Ненасытный в желаниях страстных,
я обет приносил ей и ярко горел
в упоенье, хмелея от счастья…
Как даётся легко предложение уз!
И как встречно ему поспешает согласие!
Обречён излукавленным быть
даже прочный союз.
Лишь любовью шлифуется главное.
Нам блаженство свивало прекрасный венок.
У обоих огнём полыхало возвышенное.
В обладаниях вспыхивал пышный восторг,
и сердца его музыку слышали.
Каждый миг ей прилежно служить;
быть в плену у своей неизбежности…
Мне казалось: я черпаю
вечную жизнь!
и плыву по её бесконечности…
Той стихией захваченный, я не роптал —
принималась в ней даже её монотонность.
Мне чудесной наградой казалась она.
А уж шла та стезя по наклонной…
Озаренье пришло: чем-то я утомлён…
будто б с ней мы… и что она – тоже…
На обман натыкается сладостный сон.
Он – не в руку, когда охоложено
ложе.
Был какой-то посыл; он меня сторожил,
рой предчувствий гоняя по кругу.
Стыд замяв, я томился и медленно стыл,
на себе ослабляя
подпругу.
Не дано было мне в эту пору не знать,
как звезда за звездою с разгона
в кипящую
бездну
срывается.
Есть любовь, и её никому не унять;
её щедростью жизнь восполняется.
Даже в первом и смутном броске
она в мощи не знает сравнений.
Я о ней узнавал в том… другом далеке…
Был тогда я ещё неумелым…
●
Мы резвились, от детства едва отойдя.
И тогда уже эту девчонку
среди многих, волнуясь, я вмиг
отличал,
ей в себе открывая заслонку.
А ещё до того, ещё в малых летах
не однажды я видел её
обнажённой.
Нам в укор тогда не был распахнутый пах.
Все мы были равны – в распашонках.
Новый срок наступил,
никого не спросив;
в нём туманами прежнее светлое стлалось.
Ту девчонку-подростка уж ветер кружил,
в лёгкий ситец её обряжая.
Будто вспыхнуло всё, в чём она удалась,
броско платьицем скромным
подчёркнутое.
Я в рассеянье, немо таясь, уяснял:
ей идёт быть простой, но и – строгою…
Я постарше её был всего лишь чуток.
Но взросление к ней приходило
стремительней.
Ещё многое брал я с натугою в толк.
В ней же время кроилось рачительнее.
Мы дружили и знали друг друга сполна.
Встречи были забавны, приветливы.
Что-то веяло новым… Что я, что она, —
мы хотели бы слыть за несметливых…
В счёт ли взгляды её, будто б так, невзначай
на меня иногда устремляемые?
И цветочек улыбки на рдевших губах…
И – лучей озорства обаяние…
Ну а ветер кружил, всё кружил и грубел.
И случилось распятым запретное.
Завладеть у девчонки ветрюга успел
тайной, скрытой лишь
ситцевой бедностью.
Вот судьба: я вблизи оказался в тот миг.
Мне вести бы себя поприлежнее…
Но меня встормошил её горестный вскрик:
я уже развито́й углядел её нежность…
Не скажу я про то ни за что никому.
В том поклясться пришлось мне, её выручая.
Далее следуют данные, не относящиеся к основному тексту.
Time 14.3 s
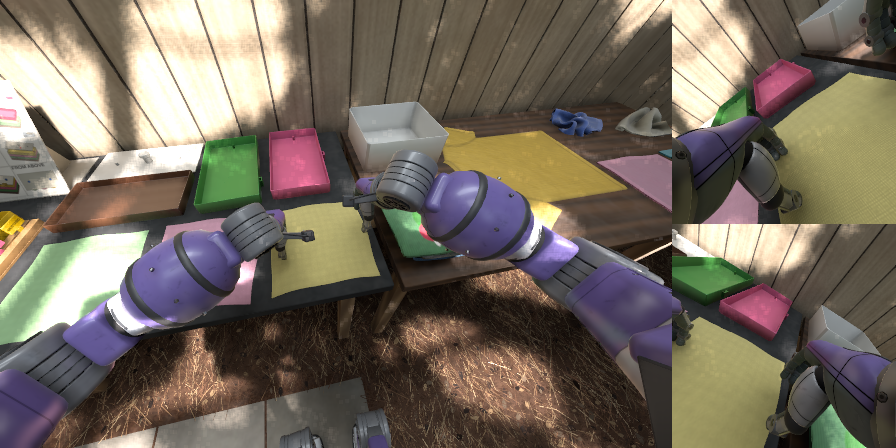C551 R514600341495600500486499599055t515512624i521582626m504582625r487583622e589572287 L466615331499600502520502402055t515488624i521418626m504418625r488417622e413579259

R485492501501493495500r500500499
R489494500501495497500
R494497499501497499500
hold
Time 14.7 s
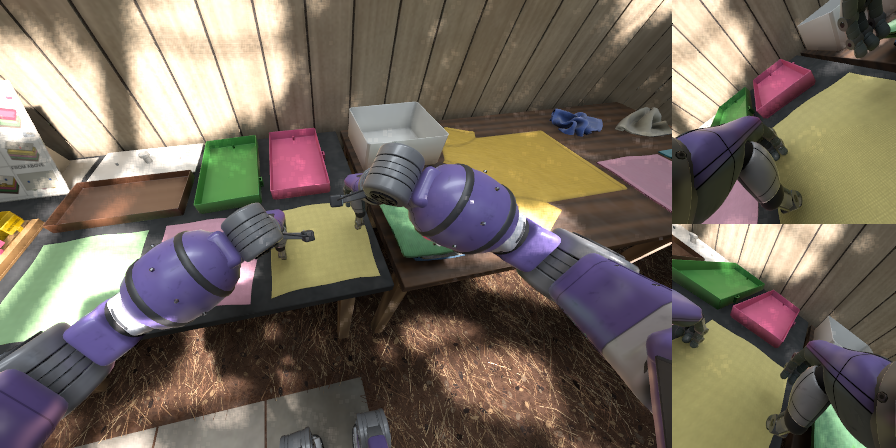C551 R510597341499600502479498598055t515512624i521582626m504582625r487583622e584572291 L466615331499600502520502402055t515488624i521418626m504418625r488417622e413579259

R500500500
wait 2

От неё отводили мы этим хулу.
В нас тогда уж искрилось начало…
Луг недальний ярился в цветах.
Ей букет там хотелось собрать попышнее.
Между лесом и полем тропинка туда.
В провожатые я напросился несмело.
Солнце грело легко, выбирая лишь нас.
Голубела небес необъятность.
Дозревавшая рожь вдаль волнами неслась.
Не бывает прогулок приятнее!
Взявшись за руки – поза двусмысленная.
Что с того! мы уж выросли —
больше не дети!
О запретах – не слышать бы и позабыть.
Сокровенному даже хорошие чужды
советы.
Мы друг друга касались щеками, шутя и смеясь.
Первый мой поцелуй был, однако ж,
не к шутке.
За такое она мне пощёчин отвесила всласть,
а могла б и – лозовыми прутьями.
Только что это – слёзы на гневных очах?
Разрыдалась она как в отчаянной скорби.
В свой черёд и меня уже сковывал страх:
как я с плачем управиться мог бы?
Я винился, прощенья просил и молол чепуху.
Был согласен терпеть все её поношения.
Вдруг в порыве лицом она ткнулась мне в грудь.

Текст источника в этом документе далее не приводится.